资源管理器高可用性

. The ResourceManager (RM) is responsible for tracking the resources in a cluster, and scheduling applications (e.g., MapReduce jobs). Prior to Hadoop 2.4, the ResourceManager is the single point of failure in a YARN cluster. The High Availability feature adds redundancy in the form of an Active/Standby ResourceManager pair to remove this otherwise single point of failure.

RM负责跟踪集群中的资源，然后调度类似于MR这样具体的应用程序。在Hadoop2.4版本以前，RM在YARN集群中的一个可能造成集群故障的单点。通过以主备RM的方式增加冗余，高可用性功能规避了单点问题导致的集群不可用。

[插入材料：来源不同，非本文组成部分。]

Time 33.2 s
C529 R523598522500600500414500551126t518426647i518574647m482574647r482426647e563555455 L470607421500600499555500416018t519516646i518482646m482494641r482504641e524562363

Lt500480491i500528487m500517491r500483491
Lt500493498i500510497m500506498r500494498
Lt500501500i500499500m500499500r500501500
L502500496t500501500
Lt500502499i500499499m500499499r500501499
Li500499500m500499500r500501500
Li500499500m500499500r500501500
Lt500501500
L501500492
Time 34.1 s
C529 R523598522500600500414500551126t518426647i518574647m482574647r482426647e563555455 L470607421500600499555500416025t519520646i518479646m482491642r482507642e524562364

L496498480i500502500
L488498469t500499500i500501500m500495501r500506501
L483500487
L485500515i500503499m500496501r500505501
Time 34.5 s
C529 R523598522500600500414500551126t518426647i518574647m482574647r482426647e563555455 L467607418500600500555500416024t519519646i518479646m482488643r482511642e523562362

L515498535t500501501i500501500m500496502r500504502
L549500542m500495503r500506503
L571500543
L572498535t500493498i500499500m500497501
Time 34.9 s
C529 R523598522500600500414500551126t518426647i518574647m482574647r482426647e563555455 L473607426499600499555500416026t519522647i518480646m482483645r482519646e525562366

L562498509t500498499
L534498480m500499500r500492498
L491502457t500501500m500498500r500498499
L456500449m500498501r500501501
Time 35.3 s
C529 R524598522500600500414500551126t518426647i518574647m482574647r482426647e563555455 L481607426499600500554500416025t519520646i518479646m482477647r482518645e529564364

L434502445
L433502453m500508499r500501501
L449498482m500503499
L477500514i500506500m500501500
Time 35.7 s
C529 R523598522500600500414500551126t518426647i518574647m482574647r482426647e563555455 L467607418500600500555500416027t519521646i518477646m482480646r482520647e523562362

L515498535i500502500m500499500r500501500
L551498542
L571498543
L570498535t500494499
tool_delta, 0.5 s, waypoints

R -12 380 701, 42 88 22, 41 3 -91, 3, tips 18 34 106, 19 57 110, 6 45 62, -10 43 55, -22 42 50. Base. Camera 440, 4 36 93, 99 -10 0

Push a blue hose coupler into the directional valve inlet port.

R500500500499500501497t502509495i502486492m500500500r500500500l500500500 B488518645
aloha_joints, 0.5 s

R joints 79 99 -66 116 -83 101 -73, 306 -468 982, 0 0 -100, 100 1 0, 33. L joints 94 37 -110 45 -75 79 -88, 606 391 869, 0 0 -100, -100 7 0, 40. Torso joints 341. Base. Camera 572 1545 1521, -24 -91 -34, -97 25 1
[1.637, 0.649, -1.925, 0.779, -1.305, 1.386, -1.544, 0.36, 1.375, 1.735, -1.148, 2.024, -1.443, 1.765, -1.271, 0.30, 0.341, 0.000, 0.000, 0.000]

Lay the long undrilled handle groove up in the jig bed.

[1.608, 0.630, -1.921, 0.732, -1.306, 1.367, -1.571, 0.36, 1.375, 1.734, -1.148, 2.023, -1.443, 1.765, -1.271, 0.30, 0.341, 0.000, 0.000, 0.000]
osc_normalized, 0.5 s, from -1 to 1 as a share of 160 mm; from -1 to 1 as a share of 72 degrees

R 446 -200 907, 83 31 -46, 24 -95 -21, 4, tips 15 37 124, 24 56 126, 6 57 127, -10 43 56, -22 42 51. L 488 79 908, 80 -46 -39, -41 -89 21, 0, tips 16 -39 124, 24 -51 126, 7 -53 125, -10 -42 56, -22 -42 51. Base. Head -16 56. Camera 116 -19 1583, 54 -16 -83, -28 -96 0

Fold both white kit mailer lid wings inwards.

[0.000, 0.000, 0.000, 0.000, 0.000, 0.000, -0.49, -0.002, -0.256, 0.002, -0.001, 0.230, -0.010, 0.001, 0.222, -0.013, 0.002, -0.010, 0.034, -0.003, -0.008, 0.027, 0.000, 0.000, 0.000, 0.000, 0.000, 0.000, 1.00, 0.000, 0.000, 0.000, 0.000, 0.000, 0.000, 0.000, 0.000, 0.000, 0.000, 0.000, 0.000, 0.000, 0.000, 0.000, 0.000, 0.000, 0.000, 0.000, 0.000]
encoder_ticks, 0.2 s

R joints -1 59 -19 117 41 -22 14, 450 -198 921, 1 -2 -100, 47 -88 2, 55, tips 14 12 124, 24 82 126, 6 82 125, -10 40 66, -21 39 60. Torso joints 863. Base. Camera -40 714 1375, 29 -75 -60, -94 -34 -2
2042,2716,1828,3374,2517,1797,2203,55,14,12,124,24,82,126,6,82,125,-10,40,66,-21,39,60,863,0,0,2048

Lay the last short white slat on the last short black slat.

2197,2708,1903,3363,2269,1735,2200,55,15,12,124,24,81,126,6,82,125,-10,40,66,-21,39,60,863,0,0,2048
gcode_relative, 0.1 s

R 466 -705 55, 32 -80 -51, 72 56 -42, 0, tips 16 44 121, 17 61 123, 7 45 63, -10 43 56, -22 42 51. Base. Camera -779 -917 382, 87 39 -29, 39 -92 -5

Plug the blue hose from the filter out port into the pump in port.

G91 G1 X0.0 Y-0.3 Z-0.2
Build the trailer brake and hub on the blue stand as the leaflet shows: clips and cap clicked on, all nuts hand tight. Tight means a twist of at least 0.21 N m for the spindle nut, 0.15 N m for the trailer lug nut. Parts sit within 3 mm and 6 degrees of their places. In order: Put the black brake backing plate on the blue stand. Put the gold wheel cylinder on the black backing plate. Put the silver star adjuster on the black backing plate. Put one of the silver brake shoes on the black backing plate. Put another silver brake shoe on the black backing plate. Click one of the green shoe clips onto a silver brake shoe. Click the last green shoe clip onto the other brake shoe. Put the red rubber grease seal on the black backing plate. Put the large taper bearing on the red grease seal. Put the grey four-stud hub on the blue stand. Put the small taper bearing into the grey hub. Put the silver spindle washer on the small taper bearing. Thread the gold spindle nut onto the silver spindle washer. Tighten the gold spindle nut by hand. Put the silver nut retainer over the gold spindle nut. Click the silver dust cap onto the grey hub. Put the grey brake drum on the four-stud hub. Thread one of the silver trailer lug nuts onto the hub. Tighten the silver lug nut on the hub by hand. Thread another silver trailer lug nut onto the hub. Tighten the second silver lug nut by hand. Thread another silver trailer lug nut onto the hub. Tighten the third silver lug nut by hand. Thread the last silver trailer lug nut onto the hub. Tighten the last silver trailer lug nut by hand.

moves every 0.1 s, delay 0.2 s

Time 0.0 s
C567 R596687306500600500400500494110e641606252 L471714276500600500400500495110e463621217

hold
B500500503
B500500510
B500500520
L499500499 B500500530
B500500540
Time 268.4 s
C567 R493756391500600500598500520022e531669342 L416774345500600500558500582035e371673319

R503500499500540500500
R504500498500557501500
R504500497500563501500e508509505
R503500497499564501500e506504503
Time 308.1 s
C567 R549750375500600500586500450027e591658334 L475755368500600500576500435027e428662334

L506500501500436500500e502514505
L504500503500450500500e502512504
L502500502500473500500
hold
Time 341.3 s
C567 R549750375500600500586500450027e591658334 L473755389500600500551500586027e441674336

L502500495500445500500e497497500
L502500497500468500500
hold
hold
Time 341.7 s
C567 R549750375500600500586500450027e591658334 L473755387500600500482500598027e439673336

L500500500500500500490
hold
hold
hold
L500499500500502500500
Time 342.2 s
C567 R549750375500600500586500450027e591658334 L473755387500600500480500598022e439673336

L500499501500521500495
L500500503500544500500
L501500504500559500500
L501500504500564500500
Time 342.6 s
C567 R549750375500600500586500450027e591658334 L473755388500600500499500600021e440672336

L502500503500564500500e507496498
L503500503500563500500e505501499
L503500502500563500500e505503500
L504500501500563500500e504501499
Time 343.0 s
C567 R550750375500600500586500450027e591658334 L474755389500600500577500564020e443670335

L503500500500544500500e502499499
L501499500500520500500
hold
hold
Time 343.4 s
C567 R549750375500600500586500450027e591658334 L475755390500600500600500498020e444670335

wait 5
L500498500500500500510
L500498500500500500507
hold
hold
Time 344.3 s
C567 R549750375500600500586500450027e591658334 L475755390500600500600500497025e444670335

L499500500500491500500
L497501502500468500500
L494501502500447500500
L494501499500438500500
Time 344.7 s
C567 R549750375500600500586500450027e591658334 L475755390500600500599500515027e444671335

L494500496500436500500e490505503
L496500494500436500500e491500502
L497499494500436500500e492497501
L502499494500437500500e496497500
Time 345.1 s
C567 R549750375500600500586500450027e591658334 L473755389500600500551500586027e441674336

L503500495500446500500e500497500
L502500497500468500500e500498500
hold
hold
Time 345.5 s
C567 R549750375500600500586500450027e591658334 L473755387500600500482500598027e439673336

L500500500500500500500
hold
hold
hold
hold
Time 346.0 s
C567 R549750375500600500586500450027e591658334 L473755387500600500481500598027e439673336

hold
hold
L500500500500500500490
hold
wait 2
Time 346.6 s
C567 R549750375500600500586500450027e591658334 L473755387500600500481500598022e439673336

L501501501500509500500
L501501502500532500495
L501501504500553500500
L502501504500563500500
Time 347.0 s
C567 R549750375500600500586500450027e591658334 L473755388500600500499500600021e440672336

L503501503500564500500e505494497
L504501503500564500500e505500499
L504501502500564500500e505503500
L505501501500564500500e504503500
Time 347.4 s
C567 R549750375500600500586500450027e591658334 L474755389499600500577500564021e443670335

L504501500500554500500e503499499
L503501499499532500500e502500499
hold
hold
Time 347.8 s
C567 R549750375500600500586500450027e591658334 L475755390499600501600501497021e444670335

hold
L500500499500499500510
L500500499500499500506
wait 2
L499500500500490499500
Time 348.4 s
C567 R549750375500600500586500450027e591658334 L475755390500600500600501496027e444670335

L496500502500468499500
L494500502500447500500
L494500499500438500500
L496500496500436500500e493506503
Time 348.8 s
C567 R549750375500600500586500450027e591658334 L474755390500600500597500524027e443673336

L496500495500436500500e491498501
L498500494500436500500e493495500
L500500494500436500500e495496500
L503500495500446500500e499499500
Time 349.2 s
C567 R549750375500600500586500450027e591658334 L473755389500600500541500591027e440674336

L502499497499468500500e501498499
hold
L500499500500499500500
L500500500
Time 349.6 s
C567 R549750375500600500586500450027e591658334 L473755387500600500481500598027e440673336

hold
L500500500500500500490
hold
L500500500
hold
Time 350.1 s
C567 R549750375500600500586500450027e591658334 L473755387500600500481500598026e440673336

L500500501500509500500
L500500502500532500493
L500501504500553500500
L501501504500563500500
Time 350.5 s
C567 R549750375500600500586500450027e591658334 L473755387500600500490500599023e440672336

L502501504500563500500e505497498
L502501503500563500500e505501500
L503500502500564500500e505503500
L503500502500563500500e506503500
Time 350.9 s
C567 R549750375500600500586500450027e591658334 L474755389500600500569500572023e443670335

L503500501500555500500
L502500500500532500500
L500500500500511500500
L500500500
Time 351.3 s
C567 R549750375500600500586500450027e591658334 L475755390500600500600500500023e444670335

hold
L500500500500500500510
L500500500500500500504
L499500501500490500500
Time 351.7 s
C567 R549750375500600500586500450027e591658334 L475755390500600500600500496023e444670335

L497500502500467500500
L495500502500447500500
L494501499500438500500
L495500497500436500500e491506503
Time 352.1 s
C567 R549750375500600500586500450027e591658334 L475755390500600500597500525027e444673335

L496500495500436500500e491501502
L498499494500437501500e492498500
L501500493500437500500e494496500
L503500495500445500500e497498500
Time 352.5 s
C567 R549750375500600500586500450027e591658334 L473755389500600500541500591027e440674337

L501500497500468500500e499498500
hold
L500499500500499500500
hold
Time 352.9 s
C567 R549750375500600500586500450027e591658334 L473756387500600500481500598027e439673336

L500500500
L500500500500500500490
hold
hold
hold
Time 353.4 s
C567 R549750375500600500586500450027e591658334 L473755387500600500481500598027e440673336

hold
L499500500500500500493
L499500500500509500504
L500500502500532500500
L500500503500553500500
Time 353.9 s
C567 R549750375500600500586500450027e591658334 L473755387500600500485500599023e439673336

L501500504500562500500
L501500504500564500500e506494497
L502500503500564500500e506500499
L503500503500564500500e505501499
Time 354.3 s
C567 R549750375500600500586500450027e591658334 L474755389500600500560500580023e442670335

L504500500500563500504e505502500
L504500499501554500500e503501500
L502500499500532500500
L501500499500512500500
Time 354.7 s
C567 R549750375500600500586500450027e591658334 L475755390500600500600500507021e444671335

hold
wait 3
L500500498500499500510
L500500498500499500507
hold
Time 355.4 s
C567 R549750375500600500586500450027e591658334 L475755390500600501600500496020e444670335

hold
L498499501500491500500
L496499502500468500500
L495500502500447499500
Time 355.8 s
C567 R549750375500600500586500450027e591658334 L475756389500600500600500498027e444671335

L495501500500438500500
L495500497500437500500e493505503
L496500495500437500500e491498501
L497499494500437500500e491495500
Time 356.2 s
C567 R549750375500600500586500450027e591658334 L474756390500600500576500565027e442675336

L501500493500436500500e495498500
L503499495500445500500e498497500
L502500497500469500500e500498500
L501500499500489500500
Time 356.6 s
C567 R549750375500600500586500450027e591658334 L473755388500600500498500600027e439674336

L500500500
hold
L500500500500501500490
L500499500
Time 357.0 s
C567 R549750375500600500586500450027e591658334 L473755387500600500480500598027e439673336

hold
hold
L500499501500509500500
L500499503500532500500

ResourceManager HA is realized through an Active/Standby architecture - at any point of time, one of the RMs is Active, and one or more RMs are in Standby mode waiting to take over should anything happen to the Active. The trigger to transition-to-active comes from either the admin (through CLI) or through the integrated failover-controller when automatic-failover is enabled.

RM HA功能是通过主从备份架构实现的：在任何时候，多个RM中的一个作为主RM提供服务，另有一个或者多个RM处于待命状态，当有主RM出事了以后，待命的RM能够进行接管。如果要触发切换到主RM事务，可以由管理员从命令行的输入，也可在自动failover功能开关打开以后，通过集成failover控制器触发。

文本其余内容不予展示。